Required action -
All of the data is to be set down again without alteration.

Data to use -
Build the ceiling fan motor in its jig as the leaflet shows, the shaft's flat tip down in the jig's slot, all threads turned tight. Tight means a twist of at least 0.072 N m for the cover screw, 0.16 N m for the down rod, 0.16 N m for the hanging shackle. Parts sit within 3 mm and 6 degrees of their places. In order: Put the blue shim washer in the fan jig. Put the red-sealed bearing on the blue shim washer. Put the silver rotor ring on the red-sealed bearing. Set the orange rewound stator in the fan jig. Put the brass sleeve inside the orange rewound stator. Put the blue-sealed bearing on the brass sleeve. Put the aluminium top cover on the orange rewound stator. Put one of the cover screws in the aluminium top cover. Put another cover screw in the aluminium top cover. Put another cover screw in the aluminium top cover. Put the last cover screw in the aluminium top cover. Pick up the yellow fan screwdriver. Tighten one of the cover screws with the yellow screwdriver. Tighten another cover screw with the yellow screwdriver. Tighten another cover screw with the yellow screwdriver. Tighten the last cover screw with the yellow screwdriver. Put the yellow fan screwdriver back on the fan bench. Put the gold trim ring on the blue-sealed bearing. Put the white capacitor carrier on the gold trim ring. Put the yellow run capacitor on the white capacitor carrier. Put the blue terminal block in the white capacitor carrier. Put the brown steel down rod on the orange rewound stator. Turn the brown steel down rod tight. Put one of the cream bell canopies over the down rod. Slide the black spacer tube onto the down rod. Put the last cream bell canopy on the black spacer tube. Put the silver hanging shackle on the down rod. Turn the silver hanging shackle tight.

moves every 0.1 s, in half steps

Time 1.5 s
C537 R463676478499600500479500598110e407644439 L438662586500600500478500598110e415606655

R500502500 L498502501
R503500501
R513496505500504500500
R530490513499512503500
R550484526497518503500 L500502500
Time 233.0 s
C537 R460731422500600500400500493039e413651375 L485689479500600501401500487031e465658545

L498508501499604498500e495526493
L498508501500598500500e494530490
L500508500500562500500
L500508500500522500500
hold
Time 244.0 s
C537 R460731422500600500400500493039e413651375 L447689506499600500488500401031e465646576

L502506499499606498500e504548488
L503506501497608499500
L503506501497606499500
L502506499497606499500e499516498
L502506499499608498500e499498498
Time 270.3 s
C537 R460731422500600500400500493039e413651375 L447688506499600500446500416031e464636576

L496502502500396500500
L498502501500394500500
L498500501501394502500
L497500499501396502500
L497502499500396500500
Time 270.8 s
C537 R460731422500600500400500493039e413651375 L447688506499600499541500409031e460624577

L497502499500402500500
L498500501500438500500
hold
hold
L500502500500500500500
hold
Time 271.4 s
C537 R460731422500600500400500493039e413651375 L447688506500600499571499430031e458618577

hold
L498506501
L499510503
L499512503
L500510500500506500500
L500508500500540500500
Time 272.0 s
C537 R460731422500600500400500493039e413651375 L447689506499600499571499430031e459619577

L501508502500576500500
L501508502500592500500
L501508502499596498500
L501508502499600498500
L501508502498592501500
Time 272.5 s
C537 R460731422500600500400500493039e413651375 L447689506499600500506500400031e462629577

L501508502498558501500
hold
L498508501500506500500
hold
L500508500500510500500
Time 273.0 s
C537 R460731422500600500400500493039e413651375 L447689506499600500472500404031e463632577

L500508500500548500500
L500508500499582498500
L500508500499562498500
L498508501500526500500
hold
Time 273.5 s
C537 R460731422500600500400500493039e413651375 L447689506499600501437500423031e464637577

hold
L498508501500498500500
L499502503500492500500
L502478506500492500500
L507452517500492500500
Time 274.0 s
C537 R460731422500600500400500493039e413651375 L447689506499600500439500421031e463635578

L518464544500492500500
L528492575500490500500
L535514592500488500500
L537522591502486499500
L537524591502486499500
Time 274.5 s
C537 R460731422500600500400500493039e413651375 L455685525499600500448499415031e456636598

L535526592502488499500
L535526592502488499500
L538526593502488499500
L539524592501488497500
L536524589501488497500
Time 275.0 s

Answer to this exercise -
Build the ceiling fan motor in its jig as the leaflet shows, the shaft's flat tip down in the jig's slot, all threads turned tight. Tight means a twist of at least 0.072 N m for the cover screw, 0.16 N m for the down rod, 0.16 N m for the hanging shackle. Parts sit within 3 mm and 6 degrees of their places. In order: Put the blue shim washer in the fan jig. Put the red-sealed bearing on the blue shim washer. Put the silver rotor ring on the red-sealed bearing. Set the orange rewound stator in the fan jig. Put the brass sleeve inside the orange rewound stator. Put the blue-sealed bearing on the brass sleeve. Put the aluminium top cover on the orange rewound stator. Put one of the cover screws in the aluminium top cover. Put another cover screw in the aluminium top cover. Put another cover screw in the aluminium top cover. Put the last cover screw in the aluminium top cover. Pick up the yellow fan screwdriver. Tighten one of the cover screws with the yellow screwdriver. Tighten another cover screw with the yellow screwdriver. Tighten another cover screw with the yellow screwdriver. Tighten the last cover screw with the yellow screwdriver. Put the yellow fan screwdriver back on the fan bench. Put the gold trim ring on the blue-sealed bearing. Put the white capacitor carrier on the gold trim ring. Put the yellow run capacitor on the white capacitor carrier. Put the blue terminal block in the white capacitor carrier. Put the brown steel down rod on the orange rewound stator. Turn the brown steel down rod tight. Put one of the cream bell canopies over the down rod. Slide the black spacer tube onto the down rod. Put the last cream bell canopy on the black spacer tube. Put the silver hanging shackle on the down rod. Turn the silver hanging shackle tight.

moves every 0.1 s, in half steps

Time 1.5 s
C537 R463676478499600500479500598110e407644439 L438662586500600500478500598110e415606655

R500502500 L498502501
R503500501
R513496505500504500500
R530490513499512503500
R550484526497518503500 L500502500
Time 233.0 s
C537 R460731422500600500400500493039e413651375 L485689479500600501401500487031e465658545

L498508501499604498500e495526493
L498508501500598500500e494530490
L500508500500562500500
L500508500500522500500
hold
Time 244.0 s
C537 R460731422500600500400500493039e413651375 L447689506499600500488500401031e465646576

L502506499499606498500e504548488
L503506501497608499500
L503506501497606499500
L502506499497606499500e499516498
L502506499499608498500e499498498
Time 270.3 s
C537 R460731422500600500400500493039e413651375 L447688506499600500446500416031e464636576

L496502502500396500500
L498502501500394500500
L498500501501394502500
L497500499501396502500
L497502499500396500500
Time 270.8 s
C537 R460731422500600500400500493039e413651375 L447688506499600499541500409031e460624577

L497502499500402500500
L498500501500438500500
hold
hold
L500502500500500500500
hold
Time 271.4 s
C537 R460731422500600500400500493039e413651375 L447688506500600499571499430031e458618577

hold
L498506501
L499510503
L499512503
L500510500500506500500
L500508500500540500500
Time 272.0 s
C537 R460731422500600500400500493039e413651375 L447689506499600499571499430031e459619577

L501508502500576500500
L501508502500592500500
L501508502499596498500
L501508502499600498500
L501508502498592501500
Time 272.5 s
C537 R460731422500600500400500493039e413651375 L447689506499600500506500400031e462629577

L501508502498558501500
hold
L498508501500506500500
hold
L500508500500510500500
Time 273.0 s
C537 R460731422500600500400500493039e413651375 L447689506499600500472500404031e463632577

L500508500500548500500
L500508500499582498500
L500508500499562498500
L498508501500526500500
hold
Time 273.5 s
C537 R460731422500600500400500493039e413651375 L447689506499600501437500423031e464637577

hold
L498508501500498500500
L499502503500492500500
L502478506500492500500
L507452517500492500500
Time 274.0 s
C537 R460731422500600500400500493039e413651375 L447689506499600500439500421031e463635578

L518464544500492500500
L528492575500490500500
L535514592500488500500
L537522591502486499500
L537524591502486499500
Time 274.5 s
C537 R460731422500600500400500493039e413651375 L455685525499600500448499415031e456636598

L535526592502488499500
L535526592502488499500
L538526593502488499500
L539524592501488497500
L536524589501488497500
Time 275.0 s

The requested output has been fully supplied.